The beauty of this recipe lies in its simplicity. It’s not about complex techniques or obscure ingredients, but rather a perfect harmony of readily available components. I often adjust it based on what's fresh at the market or what’s lurking in my pantry. Sometimes I add extra vegetables, like sliced mushrooms or bell peppers, for an added nutritional boost and depth of flavor. Other times, if I'm feeling adventurous, I'll throw in some shrimp or tofu for a protein-packed twist. The key is to not be afraid to experiment and find what works best for your taste buds! The slightly spicy yet subtly sweet and sour profile makes it perfect for a light lunch, a comforting dinner, or even a warming bowl of goodness on a chilly evening. Plus, it's unbelievably satisfying and leaves me feeling energized, not sluggish, which is a huge plus after a long day at the office.

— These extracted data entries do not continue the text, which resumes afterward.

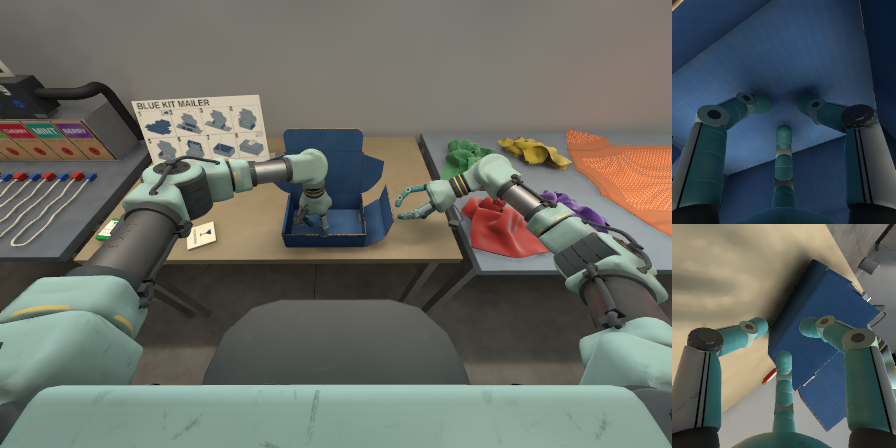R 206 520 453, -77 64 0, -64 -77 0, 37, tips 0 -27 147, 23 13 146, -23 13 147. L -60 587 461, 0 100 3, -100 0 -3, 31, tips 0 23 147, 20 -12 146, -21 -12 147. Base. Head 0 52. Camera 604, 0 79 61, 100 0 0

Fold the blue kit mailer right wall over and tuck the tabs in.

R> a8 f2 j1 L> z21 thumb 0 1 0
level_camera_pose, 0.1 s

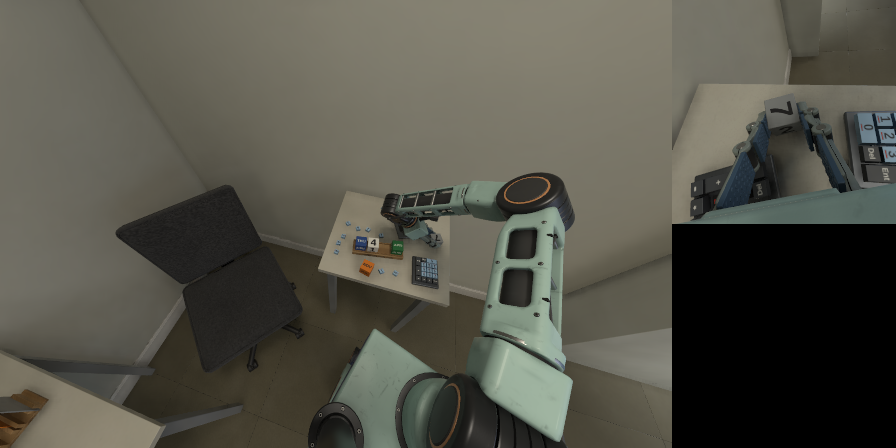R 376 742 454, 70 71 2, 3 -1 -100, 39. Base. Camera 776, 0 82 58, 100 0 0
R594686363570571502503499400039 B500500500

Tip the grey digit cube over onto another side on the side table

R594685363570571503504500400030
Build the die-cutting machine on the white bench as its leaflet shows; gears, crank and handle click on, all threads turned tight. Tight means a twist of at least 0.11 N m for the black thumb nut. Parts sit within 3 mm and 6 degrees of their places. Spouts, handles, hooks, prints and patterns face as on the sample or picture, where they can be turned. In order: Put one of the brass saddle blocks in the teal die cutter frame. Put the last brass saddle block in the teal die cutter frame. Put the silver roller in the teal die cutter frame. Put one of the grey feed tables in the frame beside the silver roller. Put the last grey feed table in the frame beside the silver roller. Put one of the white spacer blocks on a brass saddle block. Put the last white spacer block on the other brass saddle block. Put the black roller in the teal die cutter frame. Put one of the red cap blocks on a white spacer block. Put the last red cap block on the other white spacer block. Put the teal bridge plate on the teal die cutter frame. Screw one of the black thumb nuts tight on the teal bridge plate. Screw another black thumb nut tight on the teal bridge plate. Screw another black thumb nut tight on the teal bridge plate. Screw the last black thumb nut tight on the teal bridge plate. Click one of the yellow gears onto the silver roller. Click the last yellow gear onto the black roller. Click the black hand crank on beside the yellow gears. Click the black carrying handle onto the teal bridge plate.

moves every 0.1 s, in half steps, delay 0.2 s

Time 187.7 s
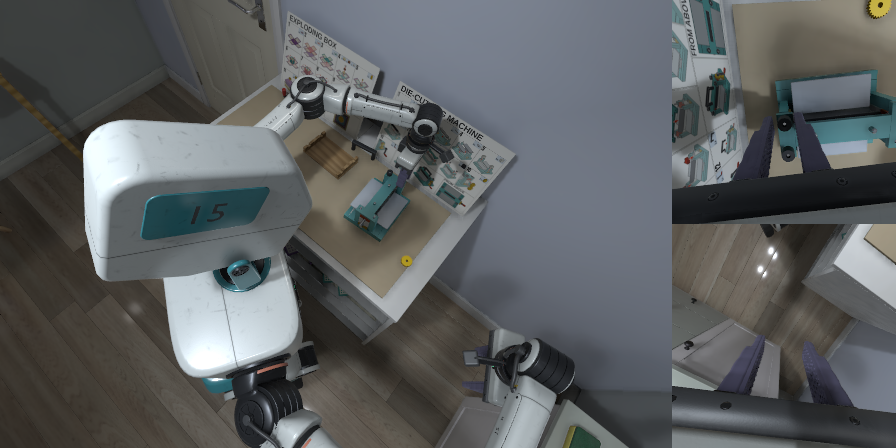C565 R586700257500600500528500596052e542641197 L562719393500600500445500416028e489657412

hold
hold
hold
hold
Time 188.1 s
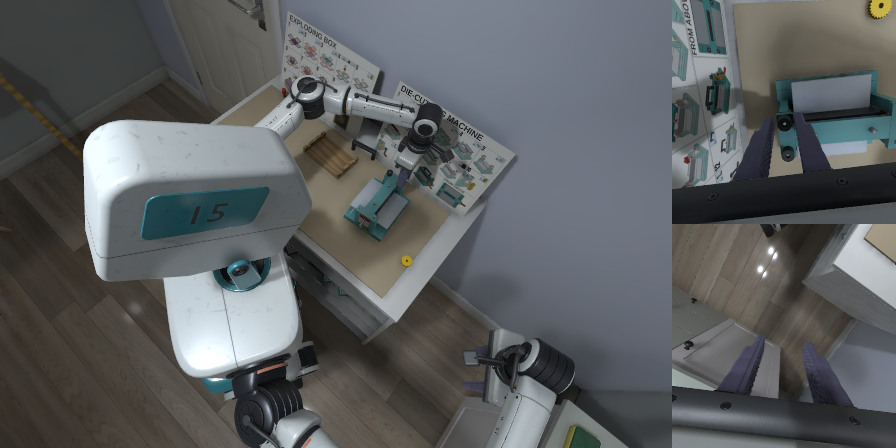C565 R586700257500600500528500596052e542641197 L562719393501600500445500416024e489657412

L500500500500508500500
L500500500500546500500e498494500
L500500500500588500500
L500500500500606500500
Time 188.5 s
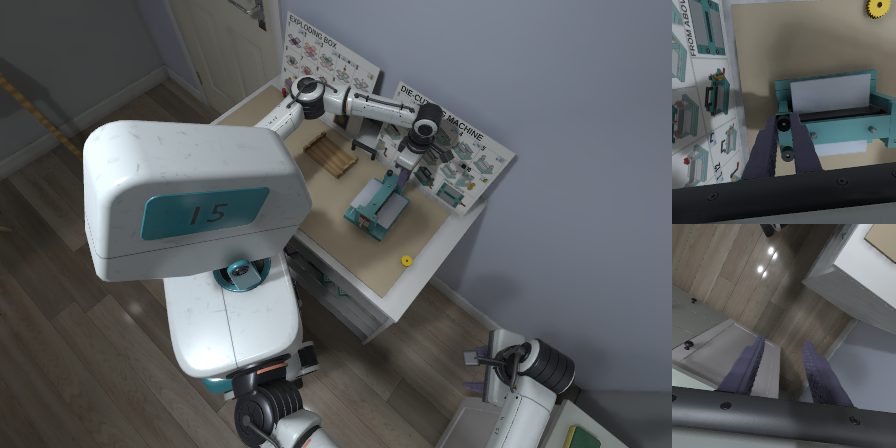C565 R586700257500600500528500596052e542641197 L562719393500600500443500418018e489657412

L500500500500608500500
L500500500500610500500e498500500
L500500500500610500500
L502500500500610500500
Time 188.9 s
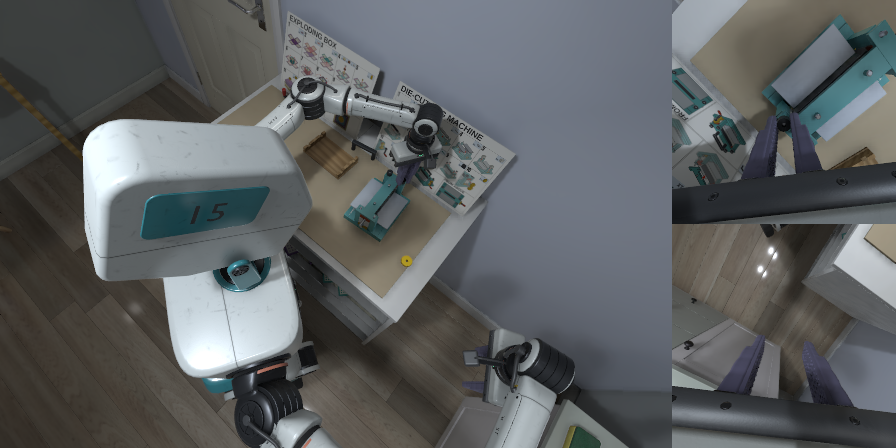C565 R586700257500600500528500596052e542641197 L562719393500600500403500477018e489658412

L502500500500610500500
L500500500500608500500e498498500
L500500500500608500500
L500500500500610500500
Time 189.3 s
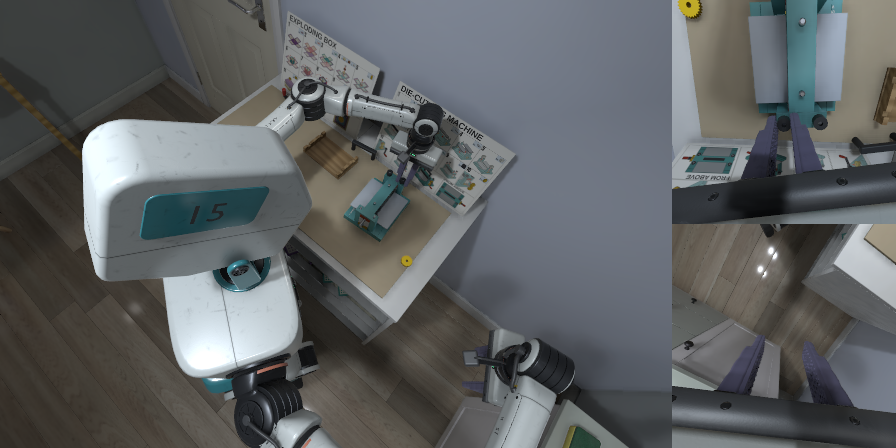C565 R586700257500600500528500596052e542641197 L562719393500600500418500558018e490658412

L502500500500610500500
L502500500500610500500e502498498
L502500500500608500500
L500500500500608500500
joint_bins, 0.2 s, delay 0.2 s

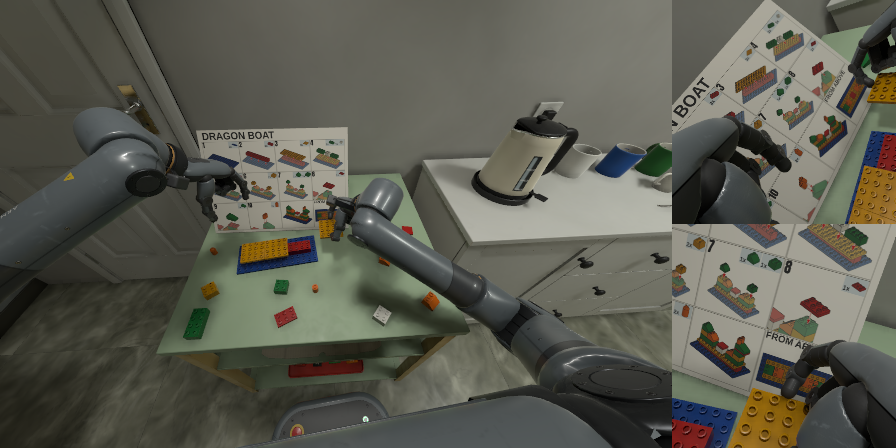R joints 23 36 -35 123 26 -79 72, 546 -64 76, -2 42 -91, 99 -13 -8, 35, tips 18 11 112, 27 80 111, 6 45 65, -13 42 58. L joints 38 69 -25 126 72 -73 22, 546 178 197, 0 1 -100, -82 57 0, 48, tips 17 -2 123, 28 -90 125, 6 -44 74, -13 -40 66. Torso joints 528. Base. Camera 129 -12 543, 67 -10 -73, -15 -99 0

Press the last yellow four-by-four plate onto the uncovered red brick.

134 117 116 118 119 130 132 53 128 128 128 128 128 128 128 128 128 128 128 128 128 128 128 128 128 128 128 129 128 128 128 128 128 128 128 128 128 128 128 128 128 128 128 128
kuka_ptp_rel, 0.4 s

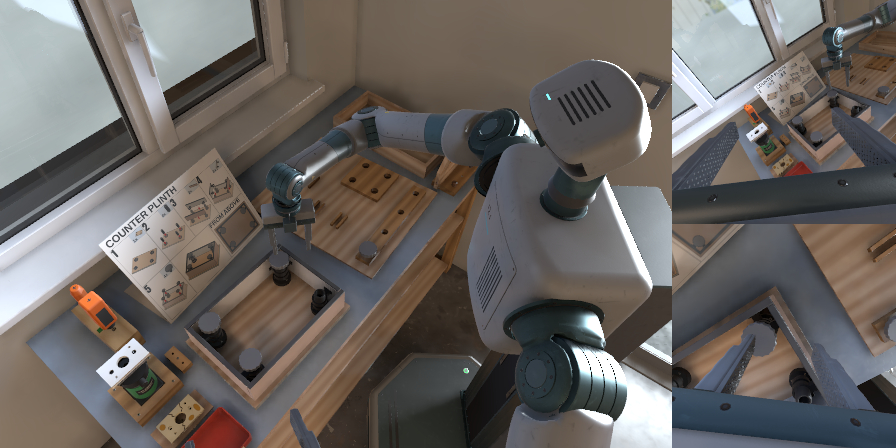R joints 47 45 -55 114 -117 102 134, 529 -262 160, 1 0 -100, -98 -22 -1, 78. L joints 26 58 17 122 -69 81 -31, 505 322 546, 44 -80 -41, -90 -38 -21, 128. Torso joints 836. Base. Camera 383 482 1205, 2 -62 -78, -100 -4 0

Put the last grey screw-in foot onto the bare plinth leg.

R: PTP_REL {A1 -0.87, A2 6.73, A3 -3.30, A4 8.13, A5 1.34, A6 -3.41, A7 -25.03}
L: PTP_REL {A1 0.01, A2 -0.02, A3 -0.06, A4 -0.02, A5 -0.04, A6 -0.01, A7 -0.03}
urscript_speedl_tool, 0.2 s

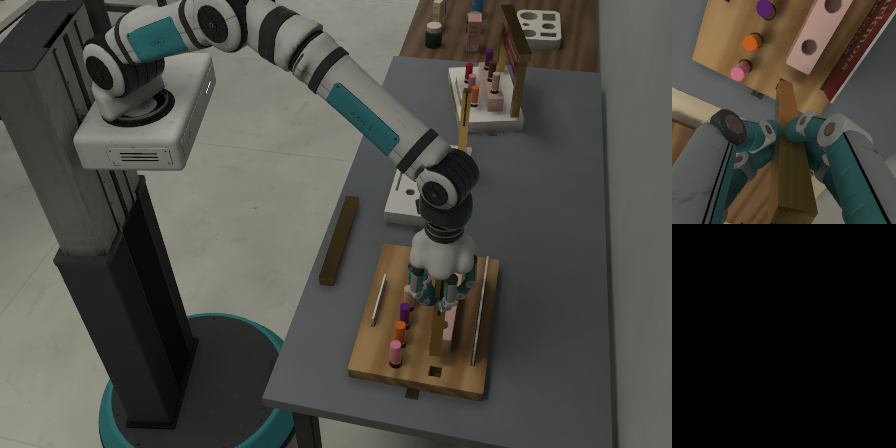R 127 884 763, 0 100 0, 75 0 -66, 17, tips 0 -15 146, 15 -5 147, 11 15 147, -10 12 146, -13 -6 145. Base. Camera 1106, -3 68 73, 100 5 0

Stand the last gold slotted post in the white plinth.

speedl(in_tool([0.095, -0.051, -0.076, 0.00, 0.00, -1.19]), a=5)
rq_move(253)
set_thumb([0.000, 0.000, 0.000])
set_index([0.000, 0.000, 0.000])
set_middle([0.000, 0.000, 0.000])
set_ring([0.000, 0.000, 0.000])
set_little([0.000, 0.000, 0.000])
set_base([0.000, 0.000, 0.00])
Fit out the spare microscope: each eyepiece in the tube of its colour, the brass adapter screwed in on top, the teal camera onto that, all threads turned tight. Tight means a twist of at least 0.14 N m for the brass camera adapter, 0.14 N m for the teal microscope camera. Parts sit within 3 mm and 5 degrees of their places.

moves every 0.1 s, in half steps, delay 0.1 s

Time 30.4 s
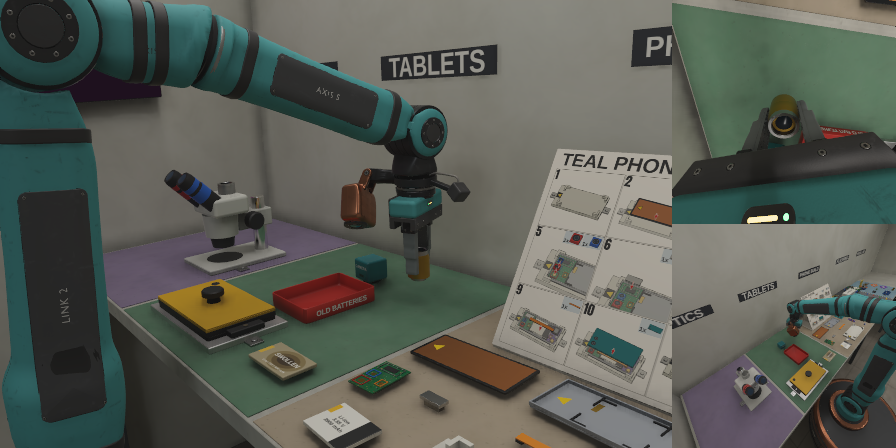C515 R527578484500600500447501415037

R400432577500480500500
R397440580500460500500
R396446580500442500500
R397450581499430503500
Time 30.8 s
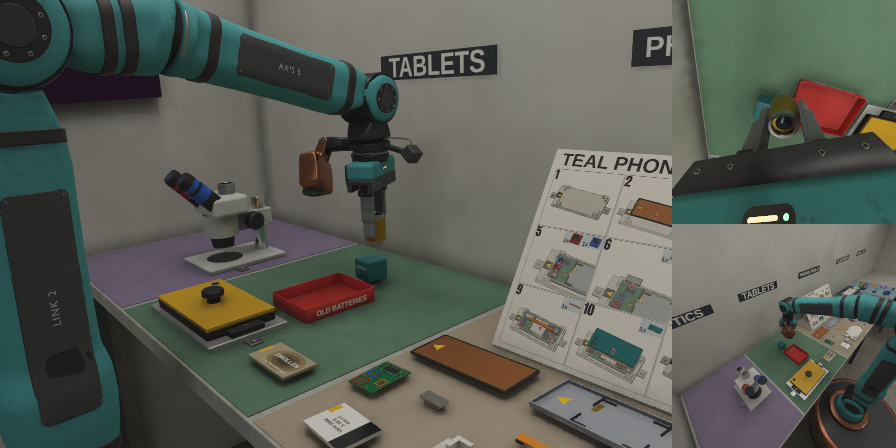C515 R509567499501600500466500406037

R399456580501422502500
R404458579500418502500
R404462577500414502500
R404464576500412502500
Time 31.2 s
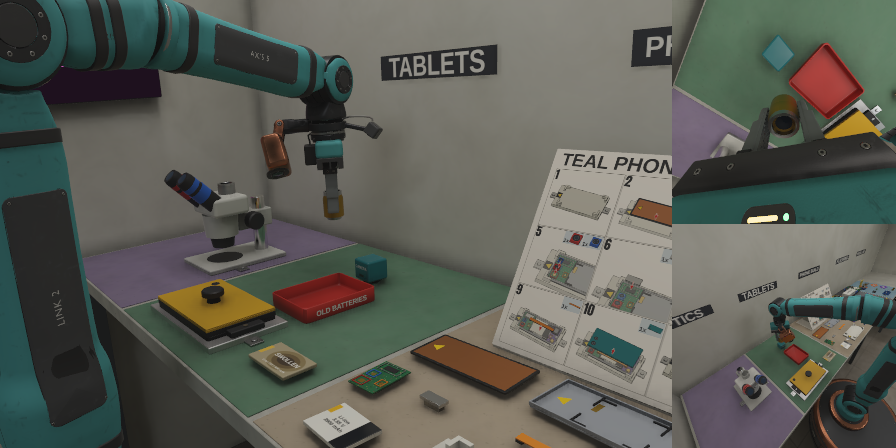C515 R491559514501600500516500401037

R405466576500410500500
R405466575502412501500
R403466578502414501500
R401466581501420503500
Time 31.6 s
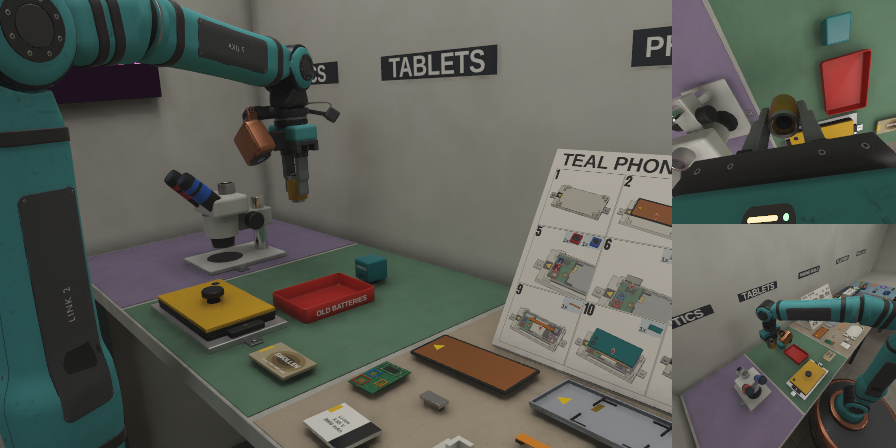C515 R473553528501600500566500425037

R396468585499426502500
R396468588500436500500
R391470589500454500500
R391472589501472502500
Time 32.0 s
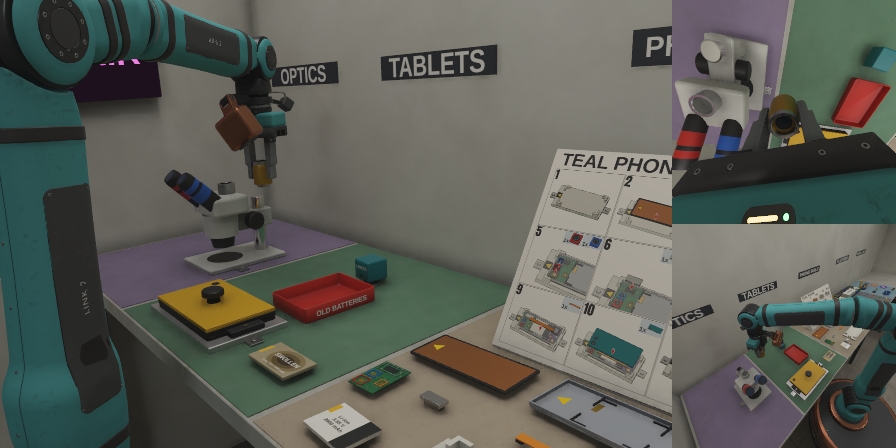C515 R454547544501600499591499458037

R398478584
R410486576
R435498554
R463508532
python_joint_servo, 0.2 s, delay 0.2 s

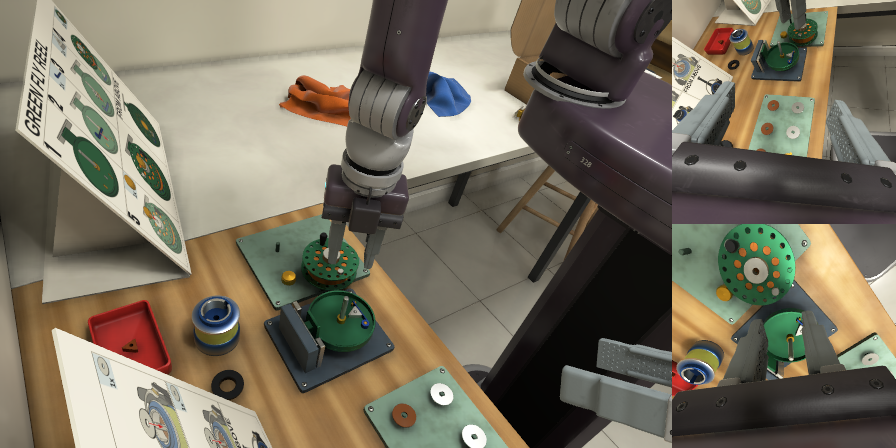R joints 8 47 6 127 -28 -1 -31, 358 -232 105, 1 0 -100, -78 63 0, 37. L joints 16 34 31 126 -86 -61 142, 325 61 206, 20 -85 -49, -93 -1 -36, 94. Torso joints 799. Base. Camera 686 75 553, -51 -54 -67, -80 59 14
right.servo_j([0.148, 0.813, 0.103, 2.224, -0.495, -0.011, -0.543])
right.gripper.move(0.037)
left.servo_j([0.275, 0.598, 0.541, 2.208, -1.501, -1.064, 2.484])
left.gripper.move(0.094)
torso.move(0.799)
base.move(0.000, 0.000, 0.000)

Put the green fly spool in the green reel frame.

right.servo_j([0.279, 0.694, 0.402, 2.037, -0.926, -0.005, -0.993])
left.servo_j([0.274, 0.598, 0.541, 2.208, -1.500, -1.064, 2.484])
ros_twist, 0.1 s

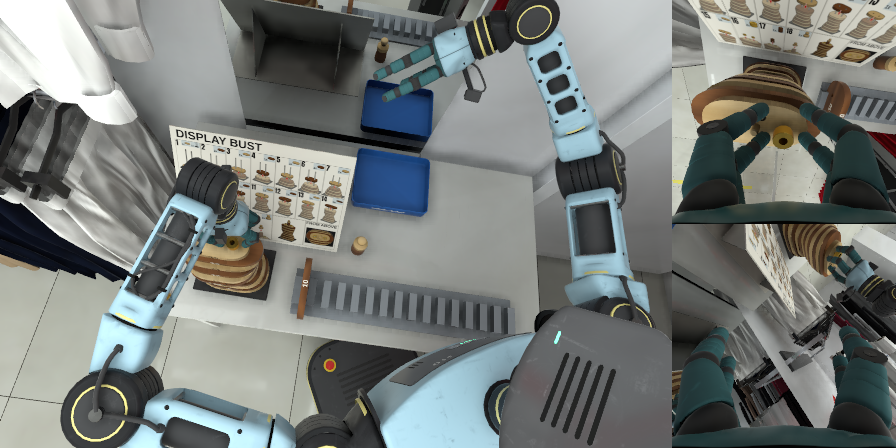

Beyond its culinary delights, making Tom Kha Gai has become a form of self-care for me. The rhythmic chopping of vegetables, the simmering aroma of coconut milk and spices, it's a meditative process that allows me to unwind and de-stress after a hectic day. The act of creating something delicious and nourishing for my family brings me immense joy. It’s more than just cooking; it’s an act of love, a way to show my family that I care about their well-being. And let’s be honest, the compliments I get after serving this soup are a definite mood booster! So, if you’re looking for a recipe that’s both delicious and deeply satisfying, look no further. Give this Tom Kha Gai a try, and you’ll soon understand why it's become one of my absolute favorites.

Ingredients I typically use:

  • Chicken breasts (you can also use thighs or even substitute with tofu)
  • Coconut milk (full-fat for the richest flavor)
  • Lemongrass – essential for that signature Tom Kha aroma
  • Galangal – adds a unique, slightly spicy warmth
  • Kaffir lime leaves – their citrusy fragrance is unforgettable
  • Thai chilies – adjust to your preferred level of heat
  • Oyster mushrooms (or any mushroom you prefer)
  • Onions
  • Tomatoes
  • Cilantro – for a fresh, herbaceous finish
  • Lime juice – for that essential tang
  • Salt – to taste

Tips for success:

  • Use fresh, high-quality ingredients whenever possible. The difference in flavor is remarkable.
  • Don’t boil the coconut milk; simmer gently to prevent it from curdling.
  • Taste and adjust seasonings as you go. This is your chance to personalize the recipe!
  • Garnish generously with fresh cilantro and a squeeze of lime before serving.

This Tom Kha Gai recipe is more than just a meal; it's an experience. It's a reminder to slow down, savor the process, and nourish both body and soul. I hope you enjoy it as much as I do!